Texto da SÉRIE JUNTA X – Festival Dança e Contemporaneidade –, que completou 10 anos de realização. O JUNTA é um acontecimento difícil de definir, já que é muito mais que dança; talvez esteja melhor representado na palavra – também fugidia – contemporaneidade. Revestrés acompanhou a programação e traz textos sobre alguns dos espetáculos. São anotações movidas muito menos pela ideia de uma crítica formal e muito mais pelo que as atividades provocaram – e continuam reverberando. Acompanhe mais um texto da SÉRIE JUNTA X.

Por Samária Andrade e André Gonçalves | Fotos: Victor Martins

O ritmo repetido, repetindo. Bailarinos formam círculos, deformam rodas. Requebram, sorriem. A música é um clássico, não sai da cabeça. Estão “contando” a história de 30 anos de uma companhia de balé no Nordeste do Brasil – e também um tanto (se) desconstruindo.

Balé da Cidade de Teresina em OCO: Uma companhia de balé com 30 anos de atuação é algo raro em qualquer lugar do mundo | Foto: Victor Martins

Uma companhia de balé com 30 anos de atuação é algo raro em qualquer lugar do mundo. “É louvável, incrível, sabe? E numa cidade precária como a nossa!” – diz Marcelo Evelin, experiente coreógrafo piauiense, morando e trabalhando há anos entre Europa e Brasil. Estamos falando do Balé da Cidade de Teresina, companhia pública de dança contemporânea, mantida pela Prefeitura da capital e que, ao completar 30 anos, testou o quanto tem de contemporânea: convidou Evelin para criar uma peça comemorativa.
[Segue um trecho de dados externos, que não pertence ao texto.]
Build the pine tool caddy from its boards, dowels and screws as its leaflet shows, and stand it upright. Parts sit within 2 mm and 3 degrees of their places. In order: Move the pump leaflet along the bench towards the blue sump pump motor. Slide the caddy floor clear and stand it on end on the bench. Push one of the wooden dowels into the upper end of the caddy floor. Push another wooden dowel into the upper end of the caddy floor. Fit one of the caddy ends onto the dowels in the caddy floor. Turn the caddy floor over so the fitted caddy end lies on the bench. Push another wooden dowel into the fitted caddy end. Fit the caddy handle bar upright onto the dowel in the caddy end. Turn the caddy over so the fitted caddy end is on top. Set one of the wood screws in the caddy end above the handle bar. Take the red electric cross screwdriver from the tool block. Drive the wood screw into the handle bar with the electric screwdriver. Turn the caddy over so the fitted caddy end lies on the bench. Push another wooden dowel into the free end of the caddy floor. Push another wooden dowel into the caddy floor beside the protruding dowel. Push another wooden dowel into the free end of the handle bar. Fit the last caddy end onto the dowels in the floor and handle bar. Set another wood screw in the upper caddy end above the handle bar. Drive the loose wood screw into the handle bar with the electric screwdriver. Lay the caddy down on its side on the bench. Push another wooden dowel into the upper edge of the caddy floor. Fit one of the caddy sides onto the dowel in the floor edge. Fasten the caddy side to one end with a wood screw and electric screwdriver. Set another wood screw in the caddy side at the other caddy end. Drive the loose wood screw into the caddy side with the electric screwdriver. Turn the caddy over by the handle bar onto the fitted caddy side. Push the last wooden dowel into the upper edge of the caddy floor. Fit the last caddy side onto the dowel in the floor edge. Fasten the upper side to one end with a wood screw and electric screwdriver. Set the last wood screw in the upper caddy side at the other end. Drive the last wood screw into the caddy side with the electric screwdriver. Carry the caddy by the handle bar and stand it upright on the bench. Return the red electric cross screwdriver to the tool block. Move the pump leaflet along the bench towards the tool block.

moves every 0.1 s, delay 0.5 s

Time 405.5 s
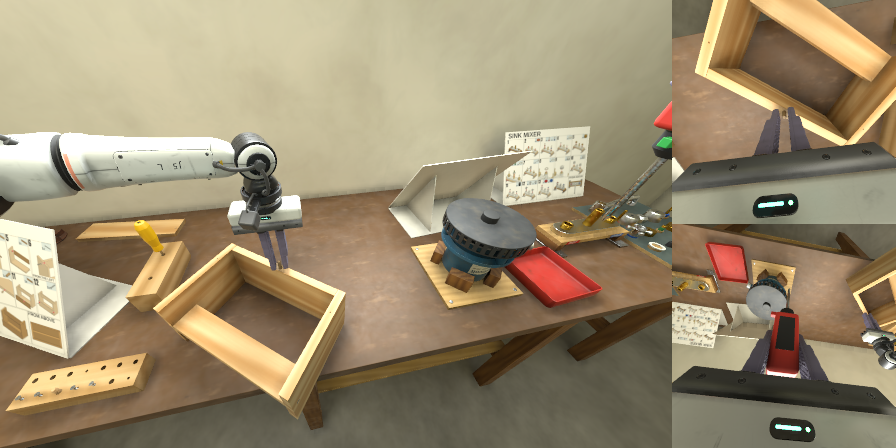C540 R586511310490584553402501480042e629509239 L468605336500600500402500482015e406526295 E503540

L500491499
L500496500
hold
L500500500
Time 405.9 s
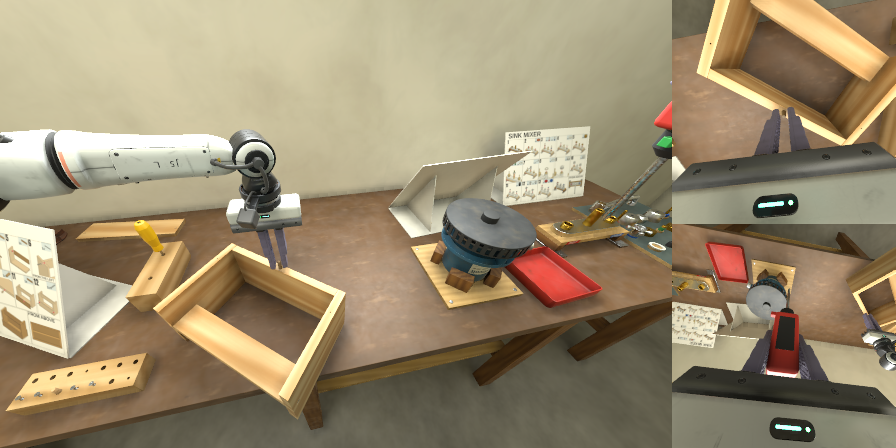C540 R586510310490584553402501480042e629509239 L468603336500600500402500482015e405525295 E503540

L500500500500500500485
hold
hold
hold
Marcelo diz que poucas vezes é convidado em Teresina. Há quem o ache moderno demais! Ou pense que pode ser caro demais – “o que não é verdade”, garante. Nos conta que ele e Bruno Moreno tinham acabado de criar a peça “Drama”, na Suíça, usando música brasileira, do trio carioca de música eletrônica “Tantão e os Fita” – nada convencional, como convém a Marcelo. A primeira ideia foi trazer “Drama” para esse momento do Balé da Cidade. Então chegou a vez de Janaína Lobo, coordenadora artística do Balé, ser menos convencional que Marcelo: “Não queremos nada que já foi feito, queremos uma coisa inédita”. Cerca de dois anos depois e após residências, conversas, ensaios, estava criado OCO.

“Não queremos nada que já foi feito, queremos uma coisa inédita”- Janaína Lobo | Foto: Victor Martins

O nome faz alusão a roda e remete ao próprio processo criativo do coreógrafo, que costuma trabalhar em rodas de conversa, com práticas circulares e a busca de um lugar não hierárquico. Há também a ideia de buraco, beira. “A beira tinha muito a ver com ser daqui, de Teresina, da gente tá sempre à beira de alguma coisa: de um golpe, de não conseguir pagar uma conta, de não entrar num edital”. Mas Marcelo não pensou em buraco com uma conotação necessariamente negativa, diz, “mas como lugar de transformação, de como, do buraco, talvez saia uma outra coisa”. Ele explica que já faz tempo que não tem uma ideia rígida sobre o que seja, na arte, bom ou ruim – “E acho que a dança me ajuda um pouco a não ter muito esse maniqueísmo, que acho que o teatro, às vezes, ainda tem”. Ele está mais próximo do conceito de Vazio-Pleno, de Lygia Clark. “Ela viu uma cesta no chão e pensou: o que faz a forma da cesta é o vazio que está no centro”. E continua: “Eu tô num momento muito Lygia Clark. Acho isso lindo: do nada, do vazio, talvez do silêncio, as formas podem surgir”.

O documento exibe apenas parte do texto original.